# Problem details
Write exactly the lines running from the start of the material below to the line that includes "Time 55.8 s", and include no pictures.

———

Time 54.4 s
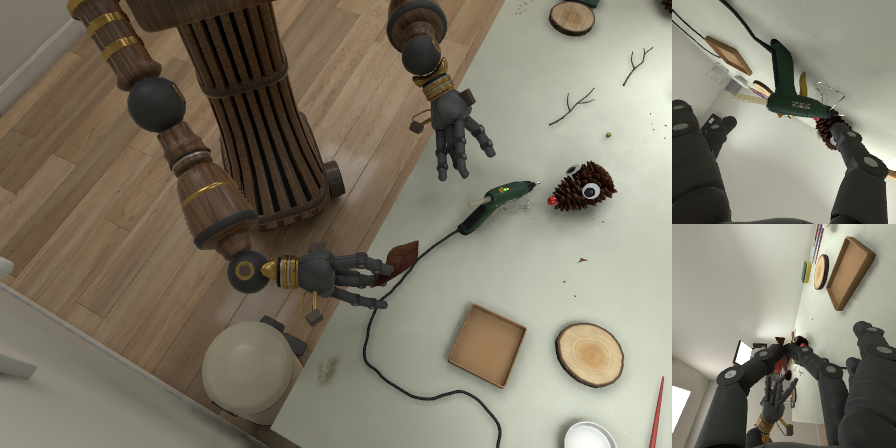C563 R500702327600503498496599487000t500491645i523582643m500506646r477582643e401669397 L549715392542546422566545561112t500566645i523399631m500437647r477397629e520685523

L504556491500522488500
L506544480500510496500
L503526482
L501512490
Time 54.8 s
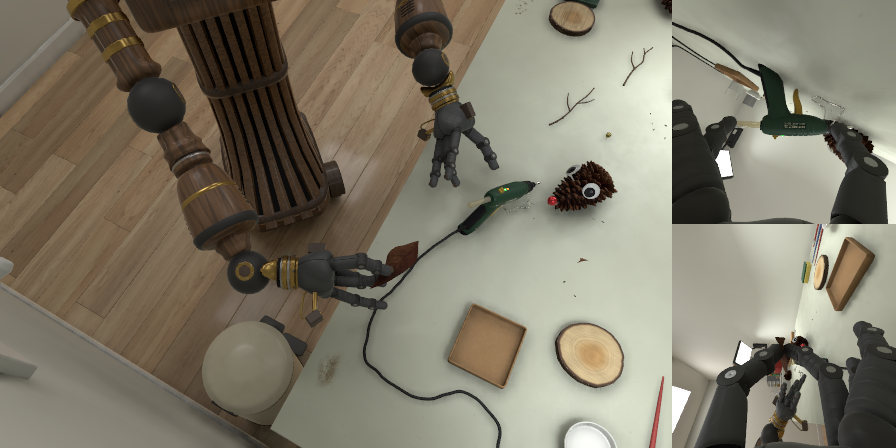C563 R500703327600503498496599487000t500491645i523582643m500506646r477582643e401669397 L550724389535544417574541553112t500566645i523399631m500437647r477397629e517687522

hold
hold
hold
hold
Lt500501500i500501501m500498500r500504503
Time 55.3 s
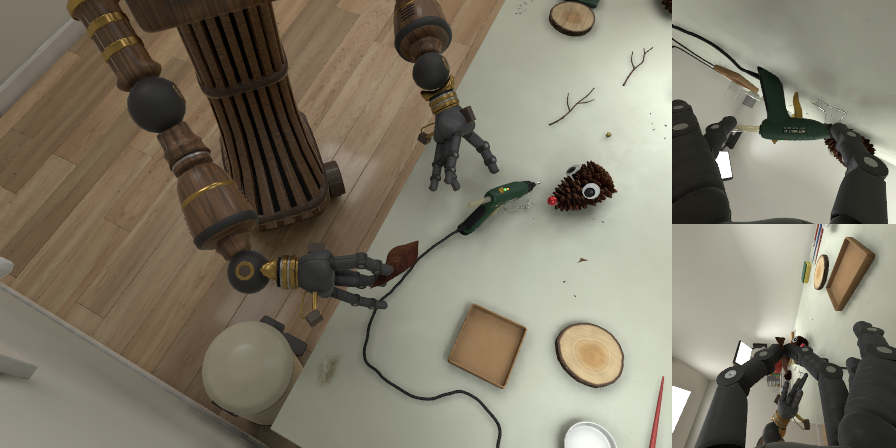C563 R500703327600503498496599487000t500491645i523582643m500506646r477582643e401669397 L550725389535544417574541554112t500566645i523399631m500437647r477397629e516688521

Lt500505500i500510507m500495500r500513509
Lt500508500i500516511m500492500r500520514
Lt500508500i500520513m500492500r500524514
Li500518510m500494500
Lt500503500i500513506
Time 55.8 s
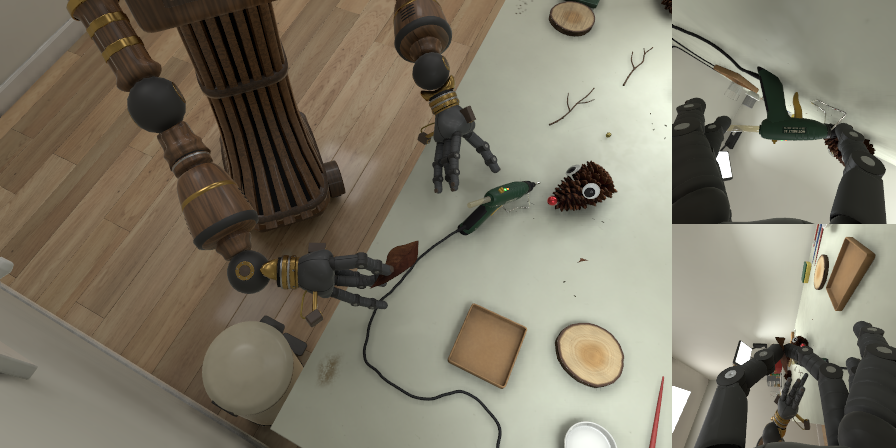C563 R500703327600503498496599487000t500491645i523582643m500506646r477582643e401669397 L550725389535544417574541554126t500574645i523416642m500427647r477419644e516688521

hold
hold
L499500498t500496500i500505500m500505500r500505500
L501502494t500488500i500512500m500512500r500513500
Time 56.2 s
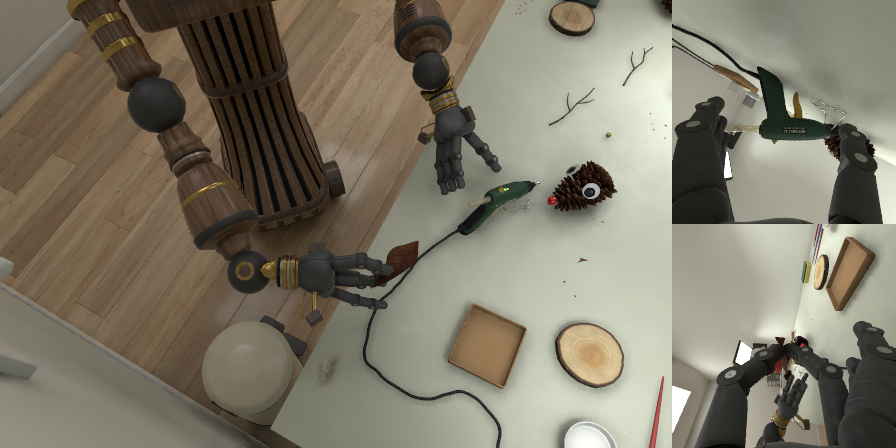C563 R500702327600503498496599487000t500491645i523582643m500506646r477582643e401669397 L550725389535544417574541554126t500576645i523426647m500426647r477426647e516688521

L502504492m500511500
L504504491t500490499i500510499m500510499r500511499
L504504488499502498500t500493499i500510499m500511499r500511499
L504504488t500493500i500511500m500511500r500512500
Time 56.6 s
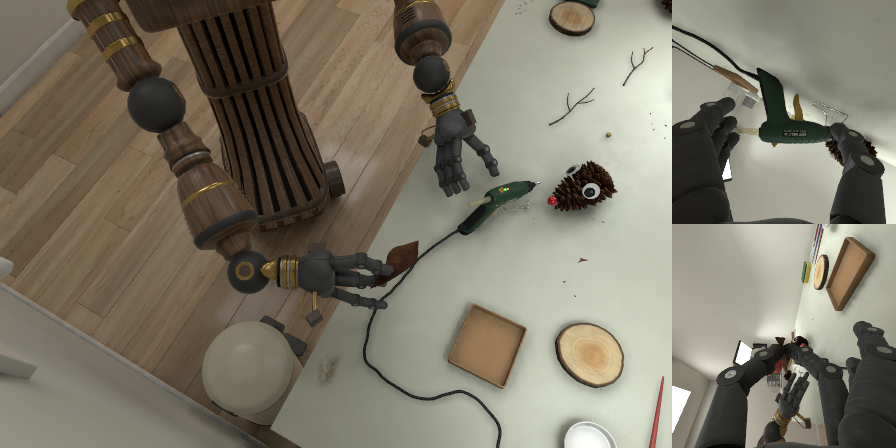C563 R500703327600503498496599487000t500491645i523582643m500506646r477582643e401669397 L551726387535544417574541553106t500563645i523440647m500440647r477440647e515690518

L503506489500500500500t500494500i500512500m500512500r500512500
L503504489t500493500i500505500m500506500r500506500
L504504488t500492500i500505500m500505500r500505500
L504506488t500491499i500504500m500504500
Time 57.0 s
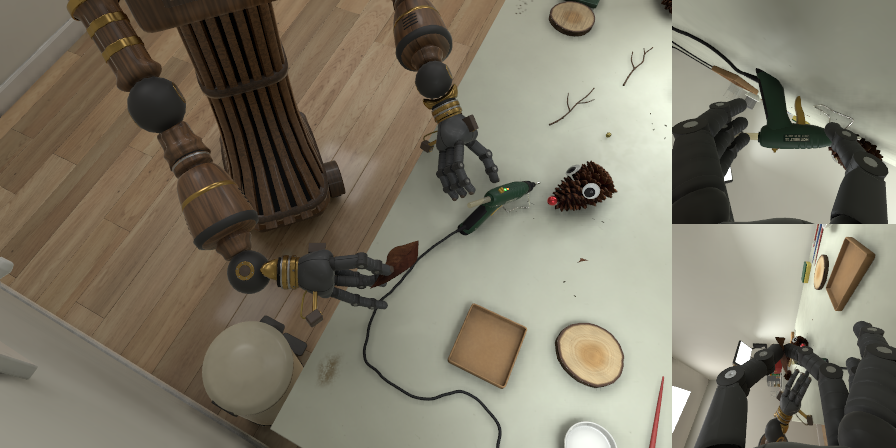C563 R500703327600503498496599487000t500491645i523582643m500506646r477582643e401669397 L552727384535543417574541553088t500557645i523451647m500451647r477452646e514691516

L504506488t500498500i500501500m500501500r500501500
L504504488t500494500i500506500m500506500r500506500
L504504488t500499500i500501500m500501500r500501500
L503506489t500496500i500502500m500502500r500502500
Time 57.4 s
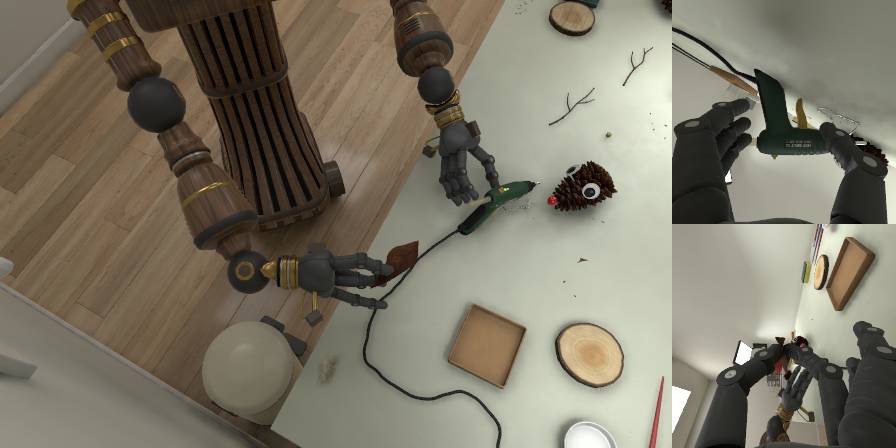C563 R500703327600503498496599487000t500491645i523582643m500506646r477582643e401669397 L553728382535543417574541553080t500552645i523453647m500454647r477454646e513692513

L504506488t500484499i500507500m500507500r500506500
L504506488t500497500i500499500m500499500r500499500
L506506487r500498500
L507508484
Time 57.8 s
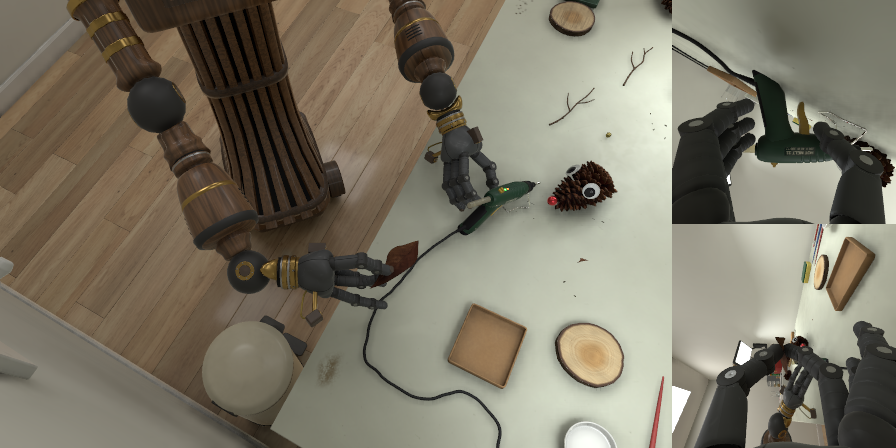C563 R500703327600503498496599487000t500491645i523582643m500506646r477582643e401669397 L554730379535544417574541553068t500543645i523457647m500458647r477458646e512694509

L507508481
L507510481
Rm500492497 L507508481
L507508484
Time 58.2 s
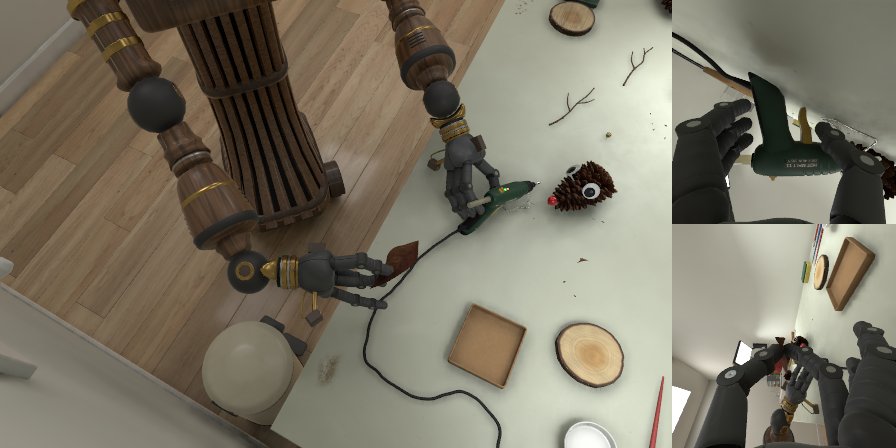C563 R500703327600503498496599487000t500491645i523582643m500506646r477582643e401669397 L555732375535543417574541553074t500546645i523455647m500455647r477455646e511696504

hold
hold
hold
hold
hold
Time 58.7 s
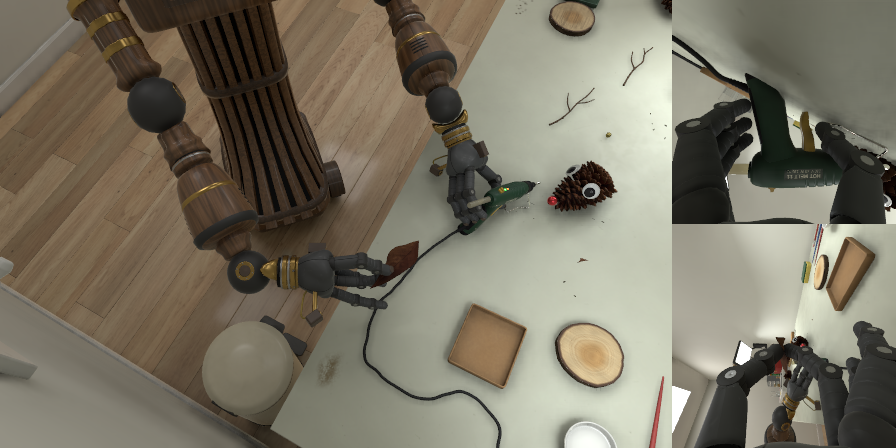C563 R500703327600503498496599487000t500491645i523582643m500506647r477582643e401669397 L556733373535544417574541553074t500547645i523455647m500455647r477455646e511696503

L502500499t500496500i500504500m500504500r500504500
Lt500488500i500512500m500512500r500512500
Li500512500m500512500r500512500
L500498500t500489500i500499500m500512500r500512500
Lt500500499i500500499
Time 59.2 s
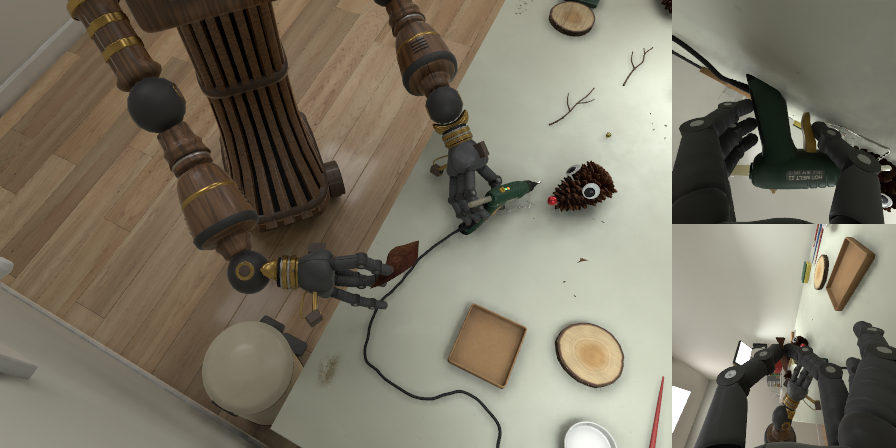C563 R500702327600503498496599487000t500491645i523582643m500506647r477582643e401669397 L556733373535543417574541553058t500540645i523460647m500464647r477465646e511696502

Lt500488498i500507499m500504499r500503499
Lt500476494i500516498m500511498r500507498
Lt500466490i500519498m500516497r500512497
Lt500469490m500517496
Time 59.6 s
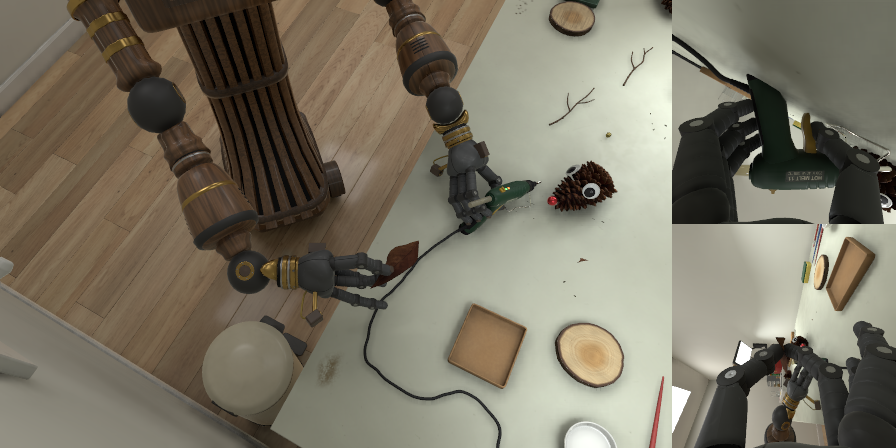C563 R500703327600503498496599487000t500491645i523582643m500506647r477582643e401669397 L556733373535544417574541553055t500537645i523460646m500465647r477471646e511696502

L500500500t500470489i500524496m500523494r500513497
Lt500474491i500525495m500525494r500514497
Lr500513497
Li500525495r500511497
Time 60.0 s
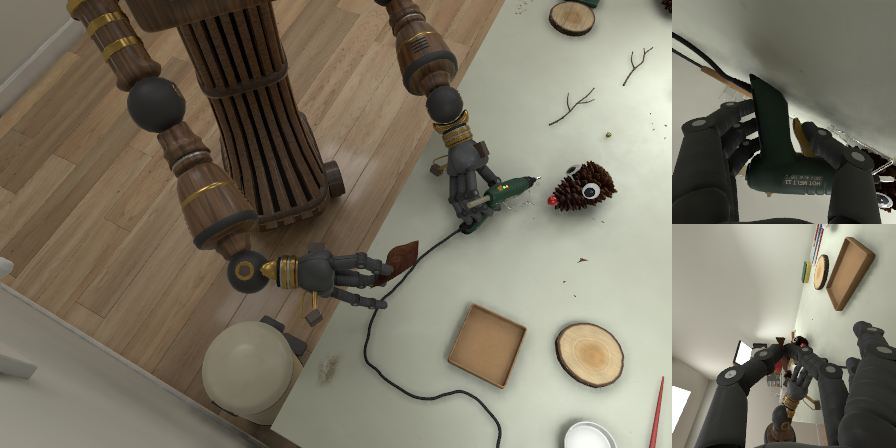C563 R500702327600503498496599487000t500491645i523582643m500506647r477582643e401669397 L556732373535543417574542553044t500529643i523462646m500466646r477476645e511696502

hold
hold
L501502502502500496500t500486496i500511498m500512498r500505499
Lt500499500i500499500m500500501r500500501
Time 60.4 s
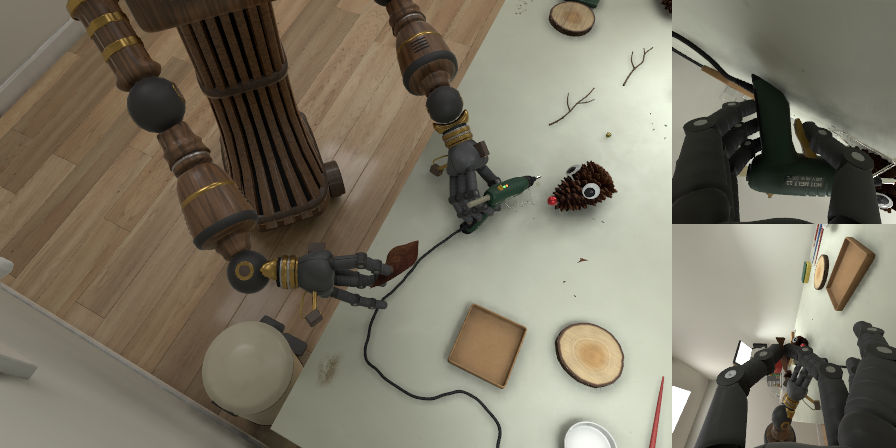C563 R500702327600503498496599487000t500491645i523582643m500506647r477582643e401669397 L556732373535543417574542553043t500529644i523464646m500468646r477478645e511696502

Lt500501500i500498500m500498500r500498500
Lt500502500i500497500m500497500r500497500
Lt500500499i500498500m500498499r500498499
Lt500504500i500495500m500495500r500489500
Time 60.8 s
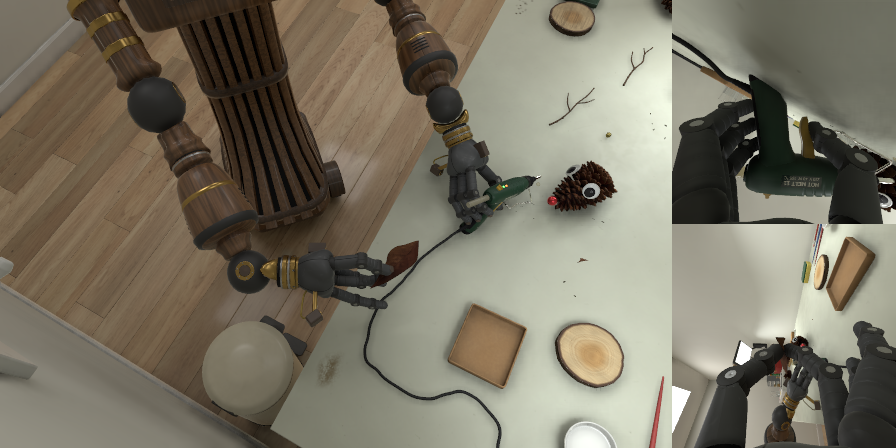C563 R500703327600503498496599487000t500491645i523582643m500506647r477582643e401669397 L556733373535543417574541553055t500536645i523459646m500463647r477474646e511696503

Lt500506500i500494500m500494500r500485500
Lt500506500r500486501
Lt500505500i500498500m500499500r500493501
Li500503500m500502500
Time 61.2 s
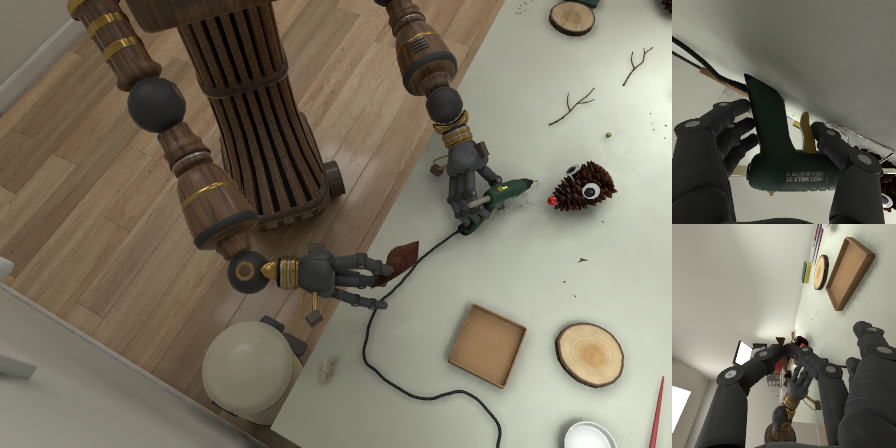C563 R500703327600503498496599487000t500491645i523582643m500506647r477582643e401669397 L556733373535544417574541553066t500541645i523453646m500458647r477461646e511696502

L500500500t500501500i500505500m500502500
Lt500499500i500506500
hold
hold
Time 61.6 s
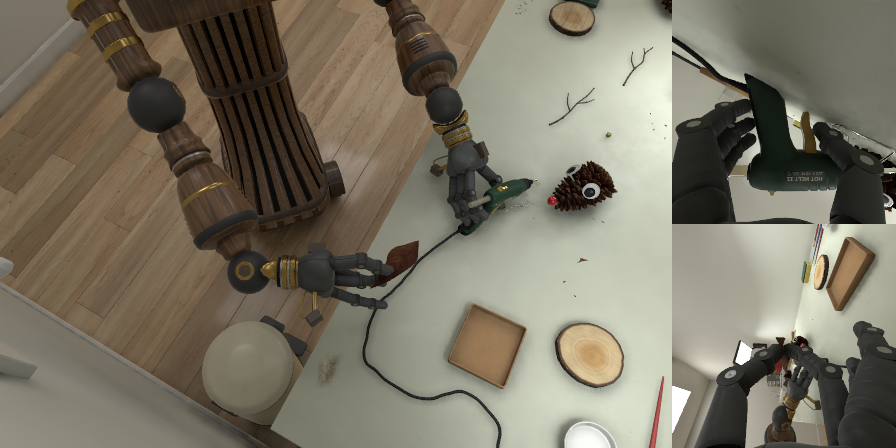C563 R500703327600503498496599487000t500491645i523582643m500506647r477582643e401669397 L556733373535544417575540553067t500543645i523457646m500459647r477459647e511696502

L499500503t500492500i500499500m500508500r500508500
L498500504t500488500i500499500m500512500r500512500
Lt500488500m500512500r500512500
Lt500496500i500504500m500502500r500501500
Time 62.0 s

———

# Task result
Time 54.4 s
C563 R500702327600503498496599487000t500491645i523582643m500506646r477582643e401669397 L549715392542546422566545561112t500566645i523399631m500437647r477397629e520685523

L504556491500522488500
L506544480500510496500
L503526482
L501512490
Time 54.8 s
C563 R500703327600503498496599487000t500491645i523582643m500506646r477582643e401669397 L550724389535544417574541553112t500566645i523399631m500437647r477397629e517687522

hold
hold
hold
hold
Lt500501500i500501501m500498500r500504503
Time 55.3 s
C563 R500703327600503498496599487000t500491645i523582643m500506646r477582643e401669397 L550725389535544417574541554112t500566645i523399631m500437647r477397629e516688521

Lt500505500i500510507m500495500r500513509
Lt500508500i500516511m500492500r500520514
Lt500508500i500520513m500492500r500524514
Li500518510m500494500
Lt500503500i500513506
Time 55.8 s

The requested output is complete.